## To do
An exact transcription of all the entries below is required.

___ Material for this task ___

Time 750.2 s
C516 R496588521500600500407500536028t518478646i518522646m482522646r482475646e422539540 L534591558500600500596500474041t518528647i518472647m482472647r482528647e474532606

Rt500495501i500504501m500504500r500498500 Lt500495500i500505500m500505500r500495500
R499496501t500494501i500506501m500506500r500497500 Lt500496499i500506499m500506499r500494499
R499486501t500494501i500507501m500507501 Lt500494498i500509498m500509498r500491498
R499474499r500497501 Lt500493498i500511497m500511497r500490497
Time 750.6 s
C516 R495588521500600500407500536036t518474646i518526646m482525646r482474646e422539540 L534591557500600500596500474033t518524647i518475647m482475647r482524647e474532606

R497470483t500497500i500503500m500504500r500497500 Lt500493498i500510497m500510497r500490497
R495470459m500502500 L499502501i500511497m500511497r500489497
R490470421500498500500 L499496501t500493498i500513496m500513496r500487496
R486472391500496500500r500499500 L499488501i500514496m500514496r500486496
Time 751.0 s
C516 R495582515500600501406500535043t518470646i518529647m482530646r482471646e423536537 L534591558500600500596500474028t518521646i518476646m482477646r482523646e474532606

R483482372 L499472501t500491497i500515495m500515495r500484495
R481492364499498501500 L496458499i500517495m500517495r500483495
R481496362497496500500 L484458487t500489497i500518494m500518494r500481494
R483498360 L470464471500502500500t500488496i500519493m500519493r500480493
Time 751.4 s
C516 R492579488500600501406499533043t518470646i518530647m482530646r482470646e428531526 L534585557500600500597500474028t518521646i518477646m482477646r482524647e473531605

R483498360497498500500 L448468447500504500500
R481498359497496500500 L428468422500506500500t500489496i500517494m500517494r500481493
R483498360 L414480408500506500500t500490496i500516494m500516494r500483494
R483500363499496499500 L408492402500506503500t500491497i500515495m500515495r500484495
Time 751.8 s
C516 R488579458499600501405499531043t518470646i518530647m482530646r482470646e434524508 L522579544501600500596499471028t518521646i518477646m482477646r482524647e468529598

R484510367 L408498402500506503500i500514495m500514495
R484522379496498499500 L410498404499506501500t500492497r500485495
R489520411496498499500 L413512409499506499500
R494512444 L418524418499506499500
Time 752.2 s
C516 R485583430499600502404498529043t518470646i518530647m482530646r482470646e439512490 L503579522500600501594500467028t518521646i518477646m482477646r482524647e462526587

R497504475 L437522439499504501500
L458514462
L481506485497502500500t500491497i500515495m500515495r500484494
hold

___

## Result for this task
Time 750.2 s
C516 R496588521500600500407500536028t518478646i518522646m482522646r482475646e422539540 L534591558500600500596500474041t518528647i518472647m482472647r482528647e474532606

Rt500495501i500504501m500504500r500498500 Lt500495500i500505500m500505500r500495500
R499496501t500494501i500506501m500506500r500497500 Lt500496499i500506499m500506499r500494499
R499486501t500494501i500507501m500507501 Lt500494498i500509498m500509498r500491498
R499474499r500497501 Lt500493498i500511497m500511497r500490497
Time 750.6 s
C516 R495588521500600500407500536036t518474646i518526646m482525646r482474646e422539540 L534591557500600500596500474033t518524647i518475647m482475647r482524647e474532606

R497470483t500497500i500503500m500504500r500497500 Lt500493498i500510497m500510497r500490497
R495470459m500502500 L499502501i500511497m500511497r500489497
R490470421500498500500 L499496501t500493498i500513496m500513496r500487496
R486472391500496500500r500499500 L499488501i500514496m500514496r500486496
Time 751.0 s
C516 R495582515500600501406500535043t518470646i518529647m482530646r482471646e423536537 L534591558500600500596500474028t518521646i518476646m482477646r482523646e474532606

R483482372 L499472501t500491497i500515495m500515495r500484495
R481492364499498501500 L496458499i500517495m500517495r500483495
R481496362497496500500 L484458487t500489497i500518494m500518494r500481494
R483498360 L470464471500502500500t500488496i500519493m500519493r500480493
Time 751.4 s
C516 R492579488500600501406499533043t518470646i518530647m482530646r482470646e428531526 L534585557500600500597500474028t518521646i518477646m482477646r482524647e473531605

R483498360497498500500 L448468447500504500500
R481498359497496500500 L428468422500506500500t500489496i500517494m500517494r500481493
R483498360 L414480408500506500500t500490496i500516494m500516494r500483494
R483500363499496499500 L408492402500506503500t500491497i500515495m500515495r500484495
Time 751.8 s
C516 R488579458499600501405499531043t518470646i518530647m482530646r482470646e434524508 L522579544501600500596499471028t518521646i518477646m482477646r482524647e468529598

R484510367 L408498402500506503500i500514495m500514495
R484522379496498499500 L410498404499506501500t500492497r500485495
R489520411496498499500 L413512409499506499500
R494512444 L418524418499506499500
Time 752.2 s
C516 R485583430499600502404498529043t518470646i518530647m482530646r482470646e439512490 L503579522500600501594500467028t518521646i518477646m482477646r482524647e462526587

R497504475 L437522439499504501500
L458514462
L481506485497502500500t500491497i500515495m500515495r500484494
hold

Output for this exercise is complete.